Mr. Gosselin argued that RSA 541-B does not provide adequate relief because it allows only money damages whereas Mr. Gosselin is seeking to have his property returned. To the extent Mr. Gosselin is complaining about the office supplies the guards allegedly took, he gives no indication why monetary relief is inadequate. In any event, the Supreme Court has unambiguously held that "[a]lthough the state remedies may not provide the respondent with all the relief which may have been available if he could have proceeded under section 1983, that does not mean that the state remedies are not adequate to satisfy the requirements of due process." Parratt v. Taylor 451 U.S. 527, 544 (1980). In other words, Mr. Gosselin's dissatisfaction with the relief available under New Hampshire law does not negate the fact that relief exists.
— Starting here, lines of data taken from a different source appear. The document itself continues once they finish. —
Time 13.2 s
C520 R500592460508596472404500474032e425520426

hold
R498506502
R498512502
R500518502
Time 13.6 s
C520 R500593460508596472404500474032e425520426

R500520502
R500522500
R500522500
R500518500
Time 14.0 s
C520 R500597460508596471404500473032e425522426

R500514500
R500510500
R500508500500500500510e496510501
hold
To the extent that Mr. Gosselin may have been complaining that the restrictions on the amount of materials he may keep in his cell coupled with the alleged inadequacy of the law library operate effectively to deny him access to the courts, we conclude that the dismissal of the complaint should be without prejudice to the plaintiff's filing a new complaint spelling out his claim in greater detail. The allegations made in the present "habeas corpus" petition failed to set forth any subsidiary facts explaining why the law library is "grossly inadequate" (for example, plaintiff did not indicate what research materials he feels are needed) or why or how a restriction on personal property to that which can be fit into a foot locker hampers his legal endeavors. Consequently, he failed adequately to outline any constitutional violation. However, as we cannot say at this preliminary pleading stage that plaintiff necessarily will be unable to allege sufficient facts to state a constitutional claim, we think plaintiff should have a further opportunity to state his claim. See Neitzke v. Williams, 109 S. Ct. 1827 (1989).


Appellee's motion to strike portions of the appendix and brief is also granted for the following reasons.
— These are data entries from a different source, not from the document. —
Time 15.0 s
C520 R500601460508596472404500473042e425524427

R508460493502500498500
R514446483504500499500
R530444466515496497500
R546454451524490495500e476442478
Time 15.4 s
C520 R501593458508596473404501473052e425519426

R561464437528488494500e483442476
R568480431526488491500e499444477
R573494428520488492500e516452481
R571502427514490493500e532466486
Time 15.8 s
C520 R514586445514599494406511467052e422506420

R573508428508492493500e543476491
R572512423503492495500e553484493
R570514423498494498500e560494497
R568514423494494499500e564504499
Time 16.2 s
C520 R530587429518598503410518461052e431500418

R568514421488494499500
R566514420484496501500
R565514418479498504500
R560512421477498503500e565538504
The record on appeal is limited to the original papers and exhibits filed in the district court and a certified copy of the docket entries. Fed. R. App. P. 10(a). Mr. Gosselin filed a two-page petition for writ of habeas corpus, a two-page objection to the United States Magistrate's report and recommendation, and the notice of appeal. The contents of the appendix are limited to parts of the record, Fed. R. App. P. 30(a) while relevant statutes and rules may be included in the addendum, id. 28(f).
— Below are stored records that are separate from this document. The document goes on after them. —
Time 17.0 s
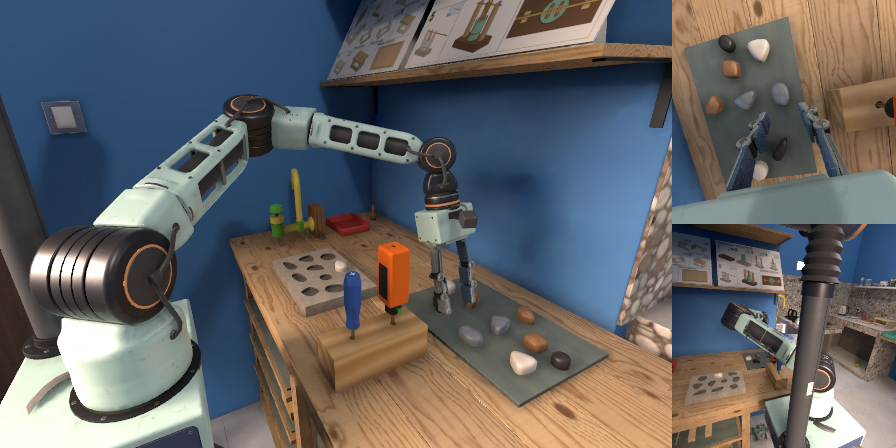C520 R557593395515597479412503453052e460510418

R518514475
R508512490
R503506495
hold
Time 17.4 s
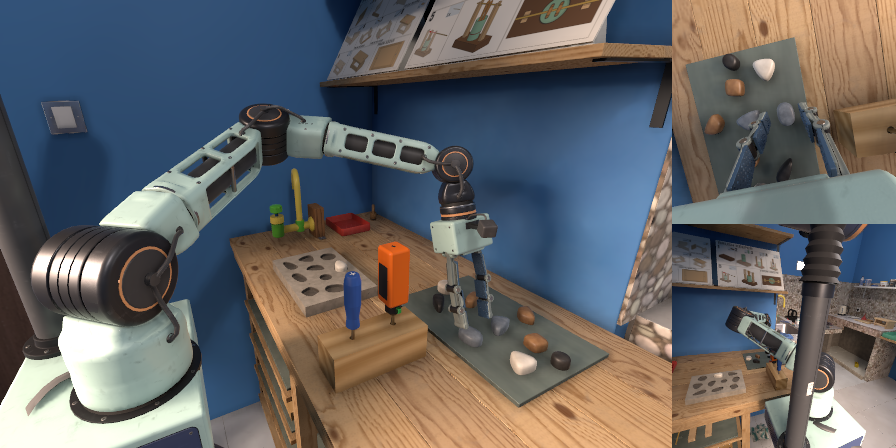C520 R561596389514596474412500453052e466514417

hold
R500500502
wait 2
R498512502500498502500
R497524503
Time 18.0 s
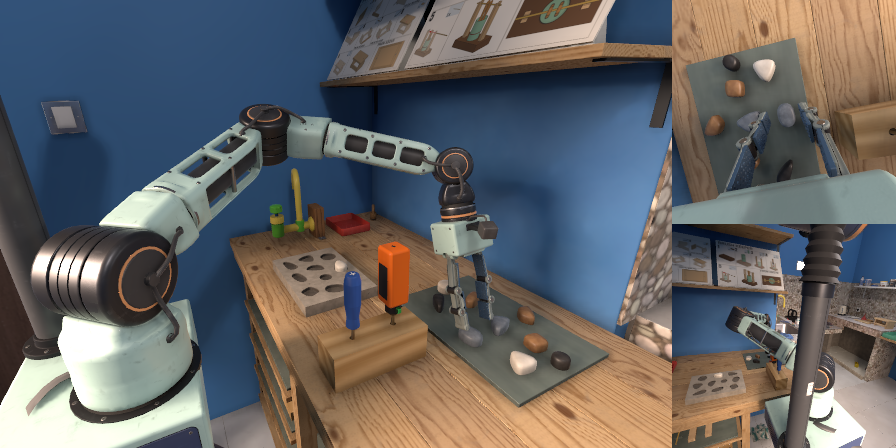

Mr. Gosselin erred when he included documents other than parts of the record, statutes and rules in the appendix which he compiled and submitted with his brief. The incorrectly included documents are found on pages 10-27 of the appendix and are hereby stricken. Mr. Gosselin relied upon these documents in his brief, so any references or arguments based upon the stricken portion of his brief are also hereby stricken.


We agree with the district court's conclusions that the plaintiff failed to state a claim for deprivation of property without due process. Our affirmance, however, is without prejudice to plaintiff's filing a new complaint addressed to the other constitutional claim. The new complaint should not simply assert conclusions, but rather should set forth underlying facts.